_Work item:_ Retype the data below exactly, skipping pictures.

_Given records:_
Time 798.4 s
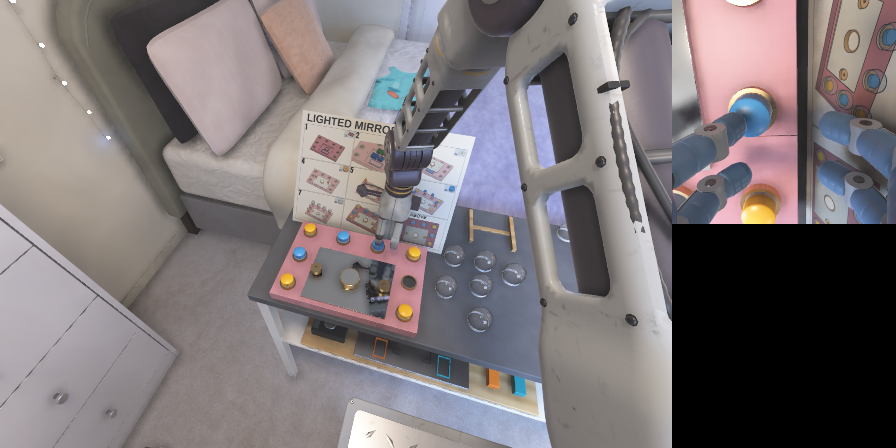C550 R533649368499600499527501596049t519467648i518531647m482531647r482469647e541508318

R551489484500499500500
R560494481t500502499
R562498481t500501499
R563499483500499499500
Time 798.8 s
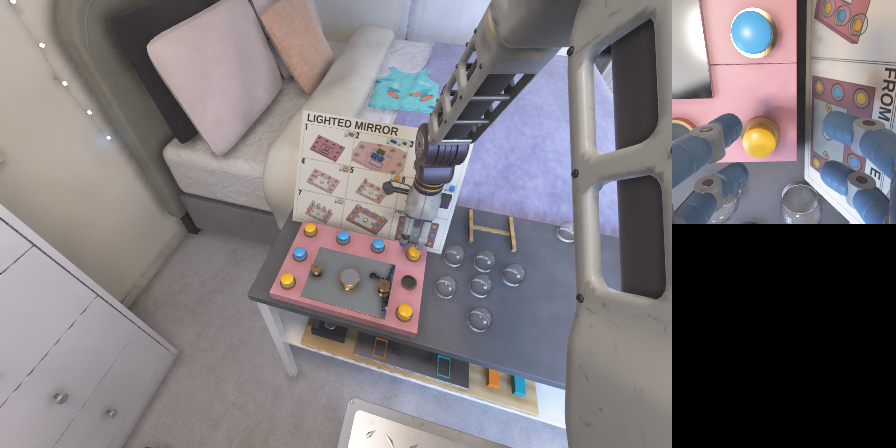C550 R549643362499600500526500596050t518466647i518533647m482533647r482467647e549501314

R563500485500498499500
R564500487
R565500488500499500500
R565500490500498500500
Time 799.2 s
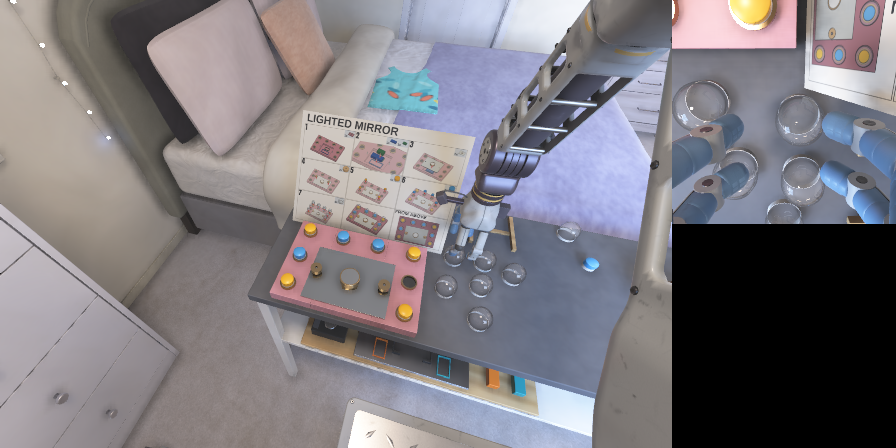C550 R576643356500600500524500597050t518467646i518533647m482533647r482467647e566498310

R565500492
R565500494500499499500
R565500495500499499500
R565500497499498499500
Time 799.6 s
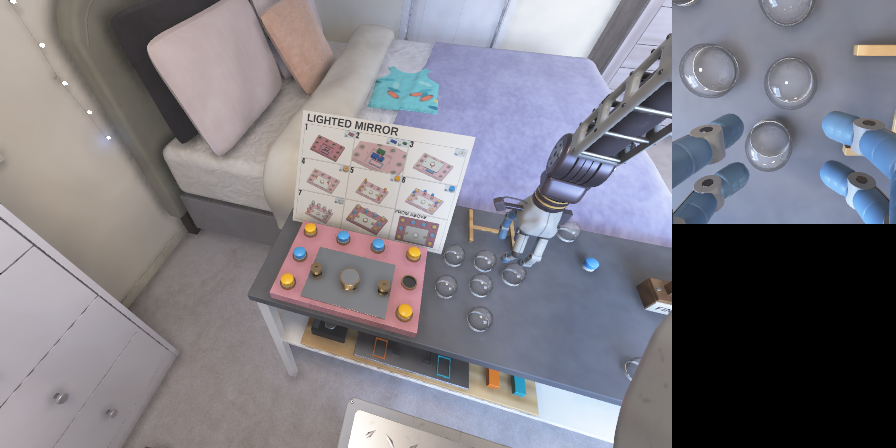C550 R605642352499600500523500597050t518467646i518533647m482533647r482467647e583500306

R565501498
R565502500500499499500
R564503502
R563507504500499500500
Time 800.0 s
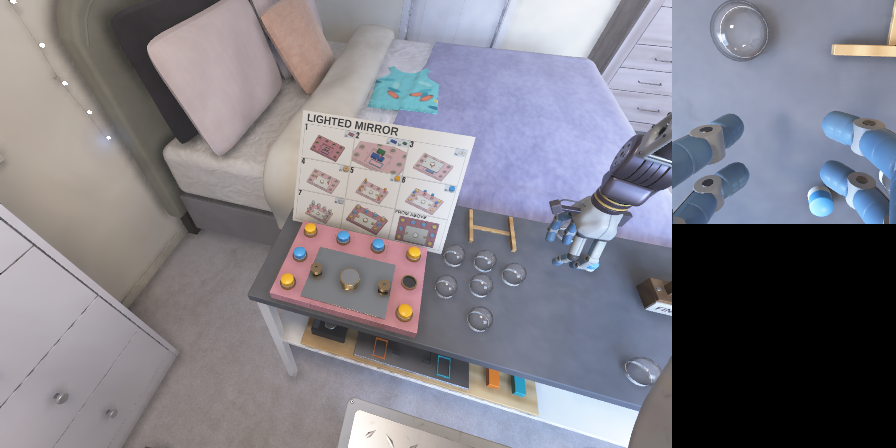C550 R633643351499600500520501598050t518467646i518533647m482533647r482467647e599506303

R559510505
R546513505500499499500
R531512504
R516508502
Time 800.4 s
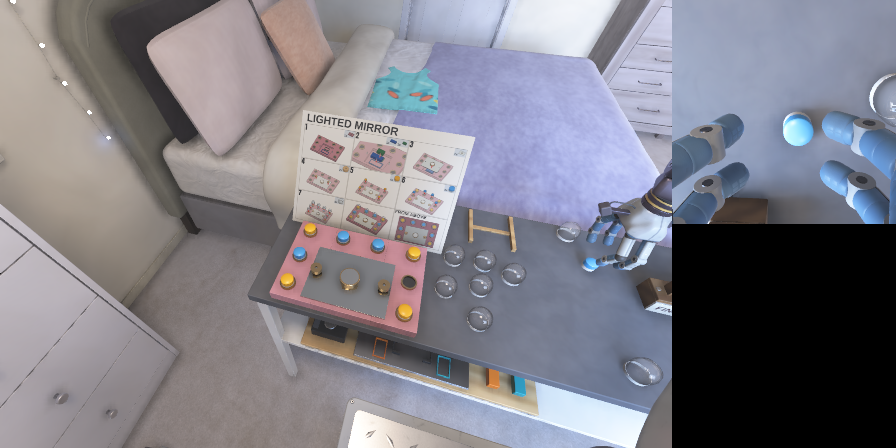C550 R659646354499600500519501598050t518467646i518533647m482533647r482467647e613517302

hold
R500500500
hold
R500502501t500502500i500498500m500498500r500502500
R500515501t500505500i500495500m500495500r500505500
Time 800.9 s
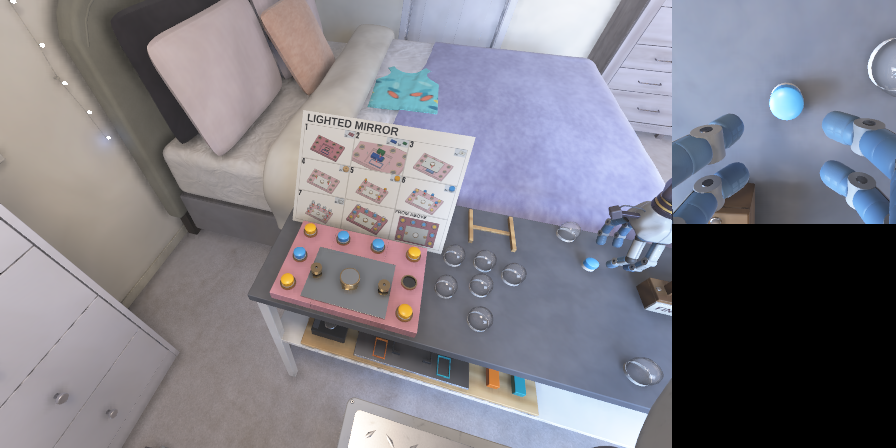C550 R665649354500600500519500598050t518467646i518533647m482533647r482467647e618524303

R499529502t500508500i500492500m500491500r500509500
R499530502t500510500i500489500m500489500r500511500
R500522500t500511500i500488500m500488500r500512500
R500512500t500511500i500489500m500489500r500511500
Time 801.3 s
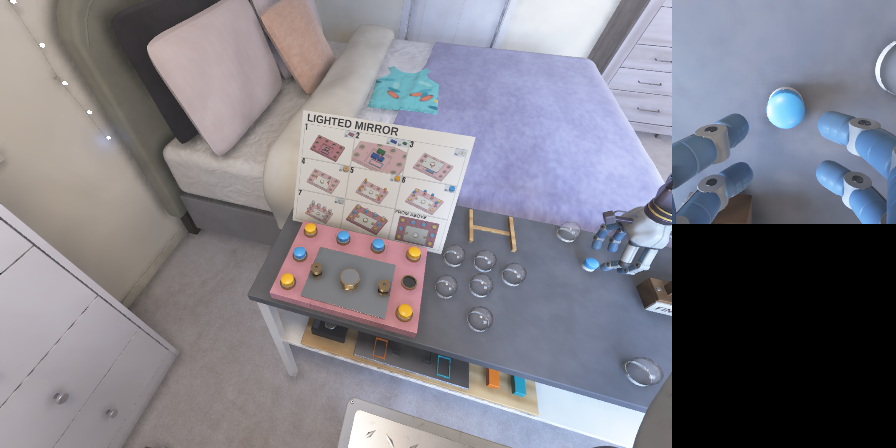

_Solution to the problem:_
Time 798.4 s
C550 R533649368499600499527501596049t519467648i518531647m482531647r482469647e541508318

R551489484500499500500
R560494481t500502499
R562498481t500501499
R563499483500499499500
Time 798.8 s
C550 R549643362499600500526500596050t518466647i518533647m482533647r482467647e549501314

R563500485500498499500
R564500487
R565500488500499500500
R565500490500498500500
Time 799.2 s
C550 R576643356500600500524500597050t518467646i518533647m482533647r482467647e566498310

R565500492
R565500494500499499500
R565500495500499499500
R565500497499498499500
Time 799.6 s
C550 R605642352499600500523500597050t518467646i518533647m482533647r482467647e583500306

R565501498
R565502500500499499500
R564503502
R563507504500499500500
Time 800.0 s
C550 R633643351499600500520501598050t518467646i518533647m482533647r482467647e599506303

R559510505
R546513505500499499500
R531512504
R516508502
Time 800.4 s
C550 R659646354499600500519501598050t518467646i518533647m482533647r482467647e613517302

hold
R500500500
hold
R500502501t500502500i500498500m500498500r500502500
R500515501t500505500i500495500m500495500r500505500
Time 800.9 s
C550 R665649354500600500519500598050t518467646i518533647m482533647r482467647e618524303

R499529502t500508500i500492500m500491500r500509500
R499530502t500510500i500489500m500489500r500511500
R500522500t500511500i500488500m500488500r500512500
R500512500t500511500i500489500m500489500r500511500
Time 801.3 s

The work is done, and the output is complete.